Most health care organizations (at least the good ones) have adopted the mindset of continuous improvement, always aiming to get better by doing better. The natural question follows though, what exactly are these organizations trying to get better at? How should we quantify "better" for health care organizations? Better outcomes? Better financial margins? Better patient experience scores? Some of the above? All of the above?
There are a surprising number of research studies in the health management literature that have attempted to address these questions. Apparently, health policy experts don't agree on which metric(s) to use in order to assess performance. So, I go back to my original question, what exactly are we trying to achieve when we talk about continuous improvement towards better performance? Maybe a better question is what should we be measuring to assess our performance?
As it turns out, most health care executives don't really understand how exactly their organizations are performing. A group of researchers at the RAND Corporation recently published a study in the latest issue (September/October 20201) of the Journal of Healthcare Management. The study investigators interviewed 138 C-suite executives of 24 different health systems in California, Minnesota, Washington, and Wisconsin between 2017 and 2019 (these specific states were selected because they all had required public reporting of health system performance data). They selected health systems specifically with a focus on diversity in size (small, medium, and large) and performance (low, medium, and high).
In general, the subjective assessments of these C-suite executives did not match up with the objective assessments of their health systems (determined using the a variety of metrics - a "whole system measures" set if you will). The subjective assessments matched up with the objective measurement of performance in only 10/24 (42%) of the health systems. In twelve of the fourteen cases where they didn't match, the subjective assessments were more positive than the objective measurement, i.e. the C-suite executives felt that their system was performing better than they actually were doing!

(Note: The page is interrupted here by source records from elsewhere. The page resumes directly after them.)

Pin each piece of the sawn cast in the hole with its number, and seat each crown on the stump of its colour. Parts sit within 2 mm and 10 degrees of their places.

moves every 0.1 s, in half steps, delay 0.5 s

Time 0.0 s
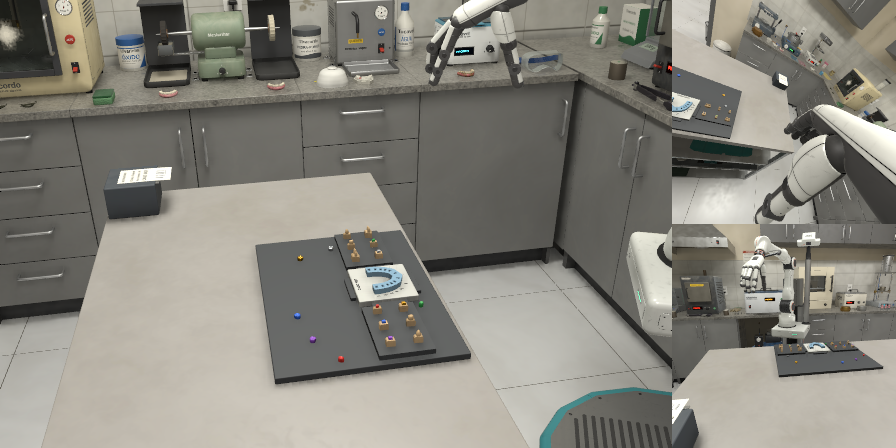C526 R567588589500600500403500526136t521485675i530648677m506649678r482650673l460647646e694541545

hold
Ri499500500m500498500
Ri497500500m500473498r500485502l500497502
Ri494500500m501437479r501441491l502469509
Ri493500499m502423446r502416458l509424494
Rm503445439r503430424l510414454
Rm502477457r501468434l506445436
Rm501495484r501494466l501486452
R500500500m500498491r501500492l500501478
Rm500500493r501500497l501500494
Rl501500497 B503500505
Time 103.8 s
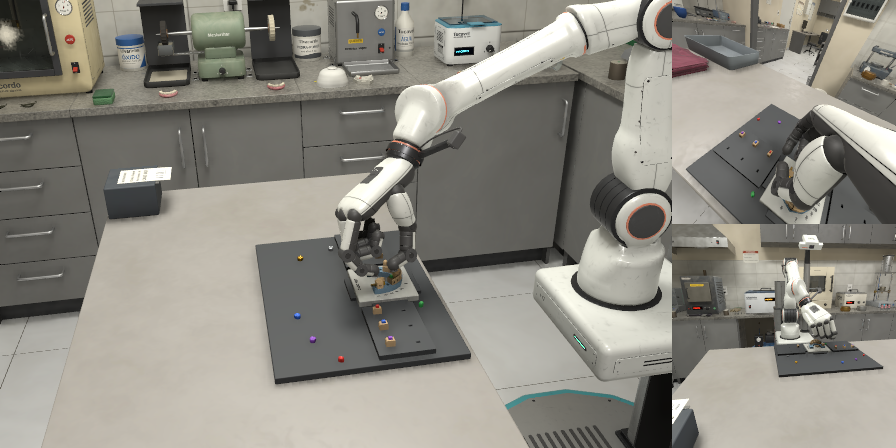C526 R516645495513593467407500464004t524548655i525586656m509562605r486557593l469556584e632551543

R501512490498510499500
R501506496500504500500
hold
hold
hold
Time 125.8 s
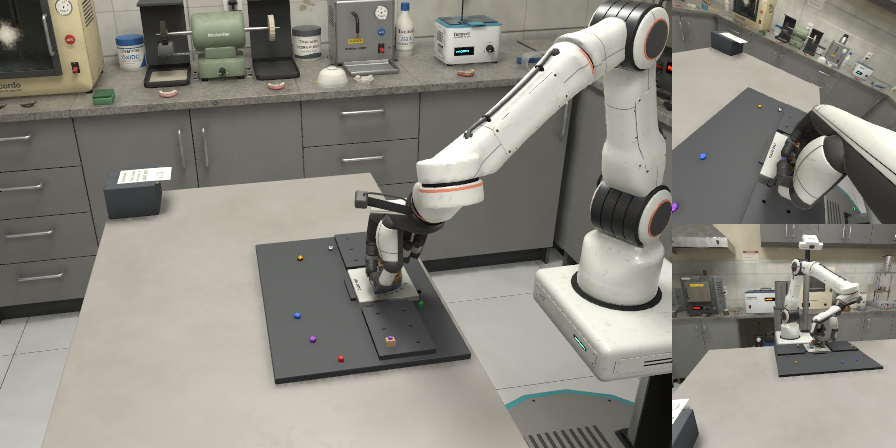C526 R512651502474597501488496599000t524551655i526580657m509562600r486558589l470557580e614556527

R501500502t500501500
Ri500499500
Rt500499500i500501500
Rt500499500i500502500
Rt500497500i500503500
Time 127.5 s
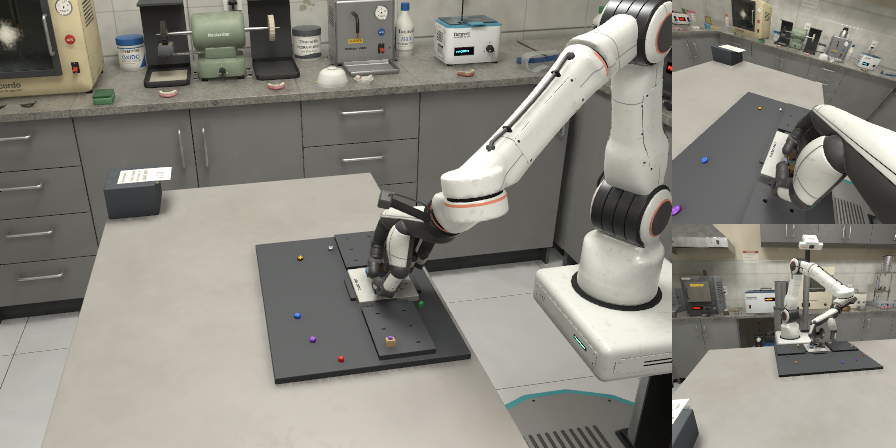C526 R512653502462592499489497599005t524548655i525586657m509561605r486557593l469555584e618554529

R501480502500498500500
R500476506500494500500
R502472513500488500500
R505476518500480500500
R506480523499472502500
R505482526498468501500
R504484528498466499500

The other interesting finding from this study was that in most of the cases where the subjective and objective assessments were different, the executives focused primarily on local market competition, financial performance, and patient experience data to assess their system's performance. In contrast, where the subjective assessments matched closely with the objective measurements, executives cited quality outcome metrics as the basis for their assessment. In other words, if you really want to determine how well your hospital is performing, make sure that you include quality of care measures in your assessment!

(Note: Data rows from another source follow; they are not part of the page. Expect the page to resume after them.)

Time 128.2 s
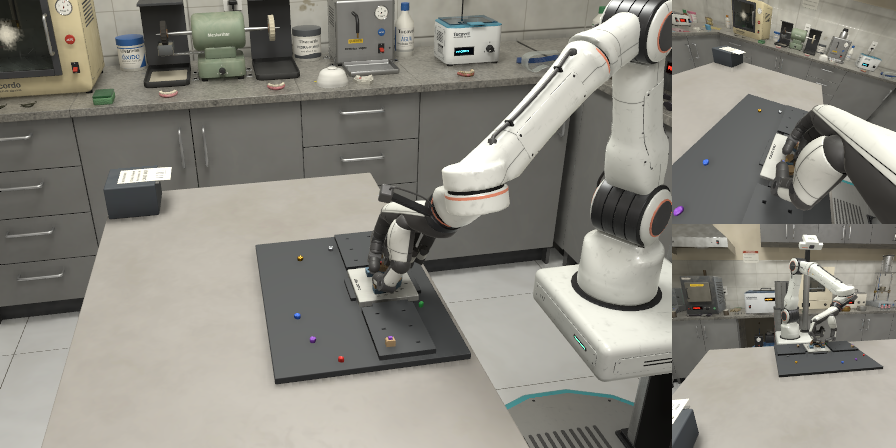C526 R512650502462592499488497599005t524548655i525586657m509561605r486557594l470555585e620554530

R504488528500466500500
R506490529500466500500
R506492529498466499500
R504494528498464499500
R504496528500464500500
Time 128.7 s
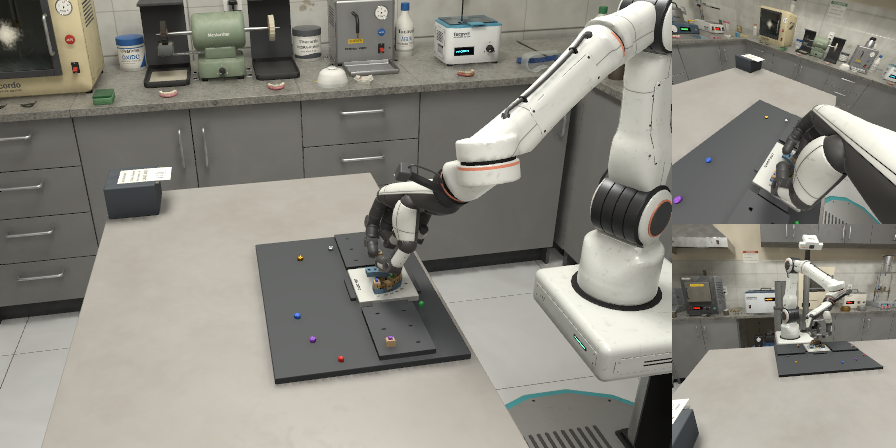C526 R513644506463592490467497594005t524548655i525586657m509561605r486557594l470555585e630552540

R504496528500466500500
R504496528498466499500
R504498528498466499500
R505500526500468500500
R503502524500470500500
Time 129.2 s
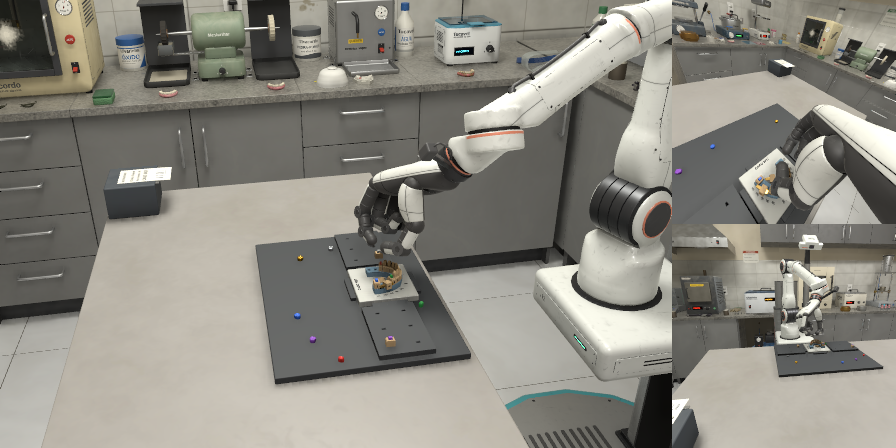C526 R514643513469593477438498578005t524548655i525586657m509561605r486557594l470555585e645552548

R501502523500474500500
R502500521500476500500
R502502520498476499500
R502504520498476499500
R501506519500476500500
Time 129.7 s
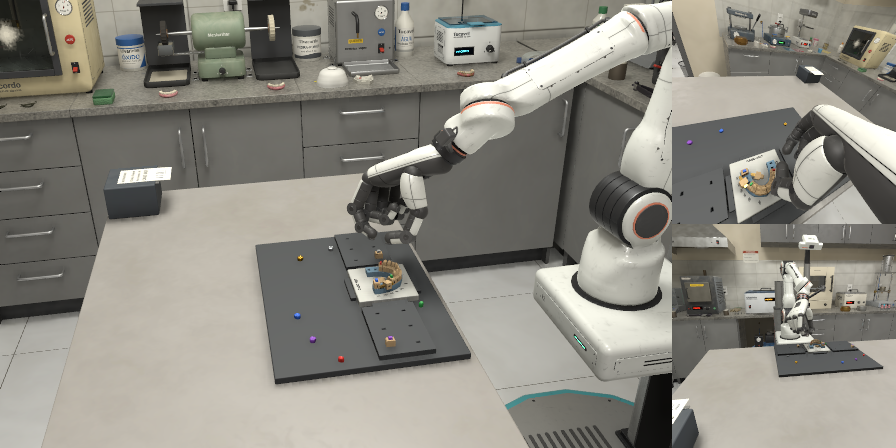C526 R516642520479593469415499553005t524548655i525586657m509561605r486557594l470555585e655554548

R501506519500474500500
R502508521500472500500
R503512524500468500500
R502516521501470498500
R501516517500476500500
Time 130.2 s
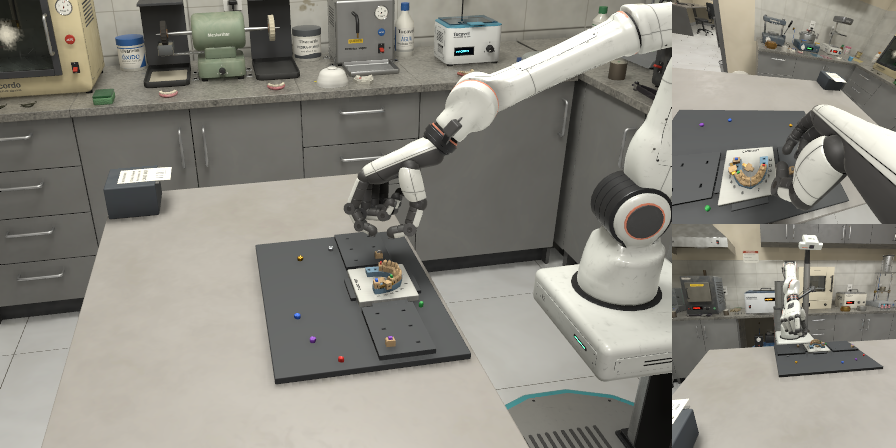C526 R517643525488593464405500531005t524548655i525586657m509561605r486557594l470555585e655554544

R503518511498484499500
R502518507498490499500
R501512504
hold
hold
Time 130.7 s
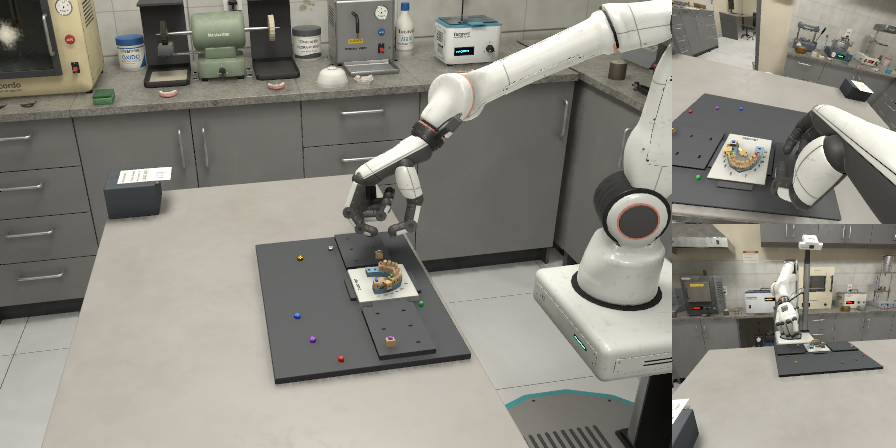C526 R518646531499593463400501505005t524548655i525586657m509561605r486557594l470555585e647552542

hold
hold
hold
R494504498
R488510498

I have always liked the concept of using a parsimonious set of metrics to assess performance, which include (importantly, as it turns out) clinical outcomes. The Institute for Healthcare Improvement (IHI) recommends using a system of measures that they refer to as "whole system measures" that health care leaders can use to assess their system's performance. Importantly, these metrics are not disease- or condition-specific, but rather include metrics that assess the overall quality of care, safety, cost, and experience.

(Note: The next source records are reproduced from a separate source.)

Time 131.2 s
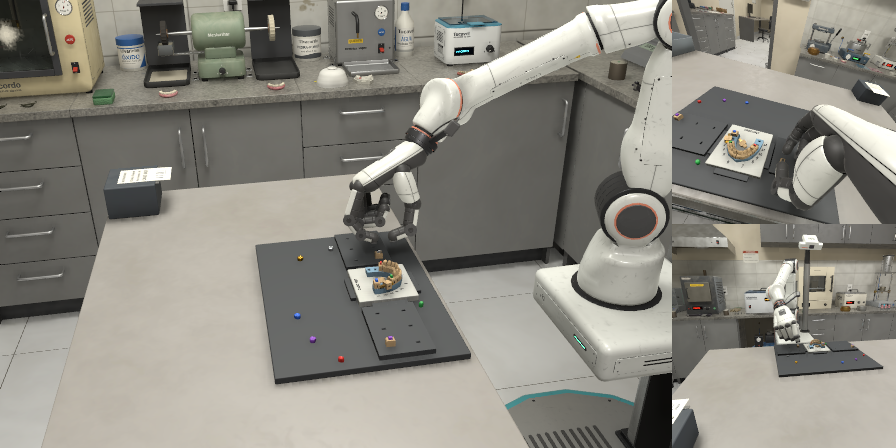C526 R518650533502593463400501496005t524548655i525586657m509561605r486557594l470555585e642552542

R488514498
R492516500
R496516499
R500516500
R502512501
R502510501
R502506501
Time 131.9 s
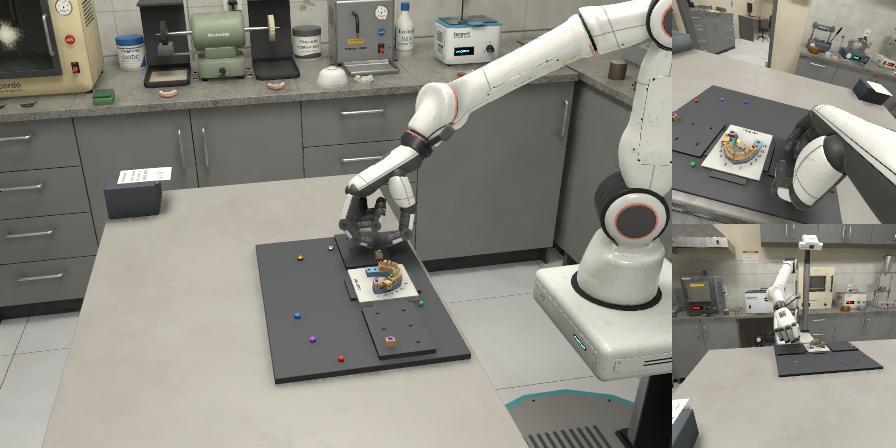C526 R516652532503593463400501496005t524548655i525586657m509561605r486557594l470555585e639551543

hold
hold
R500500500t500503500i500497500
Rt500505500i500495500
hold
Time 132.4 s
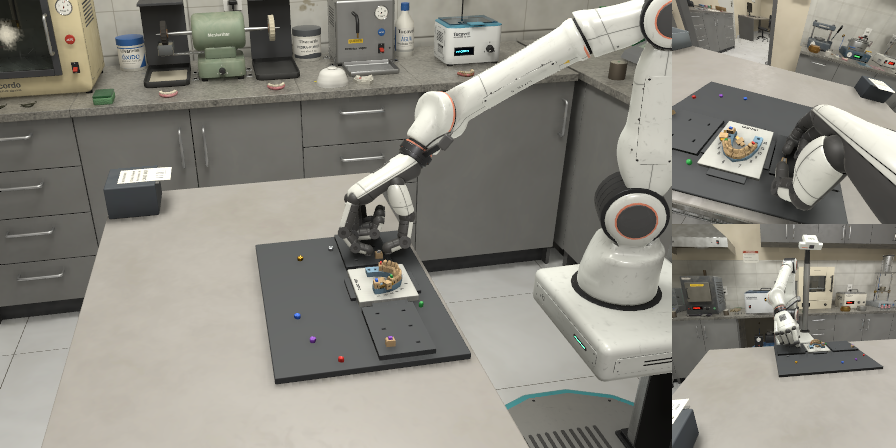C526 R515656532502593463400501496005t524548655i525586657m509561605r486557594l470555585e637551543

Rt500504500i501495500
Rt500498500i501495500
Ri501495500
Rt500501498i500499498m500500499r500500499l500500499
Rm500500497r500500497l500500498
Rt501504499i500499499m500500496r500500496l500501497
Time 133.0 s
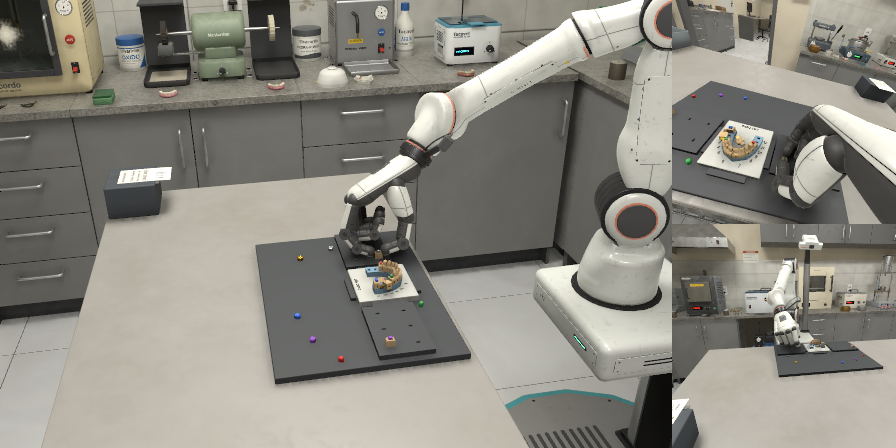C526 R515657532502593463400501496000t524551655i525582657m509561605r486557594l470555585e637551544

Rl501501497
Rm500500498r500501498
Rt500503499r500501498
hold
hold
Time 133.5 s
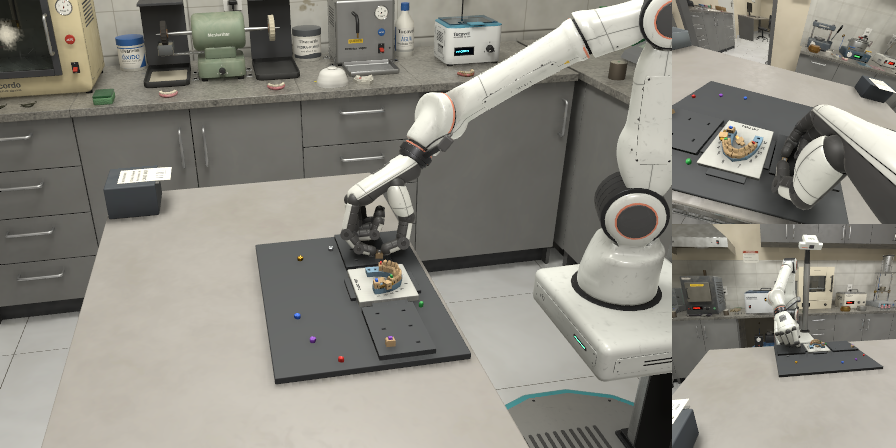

Clinical leaders need to understand how their organizations are performing from a financial standpoint, just as non-clinical leaders need to understand how their organizations are performing from a quality of care and safety perspective! Whatever you wish to call them - "whole system measures" or even the commonly used "balanced scorecard", it's important for all health care leaders to know and understand how their organization is performing with respect to quality, safety, finance, and experience. And when that is the case, they can truly drive to better with continuous improvement.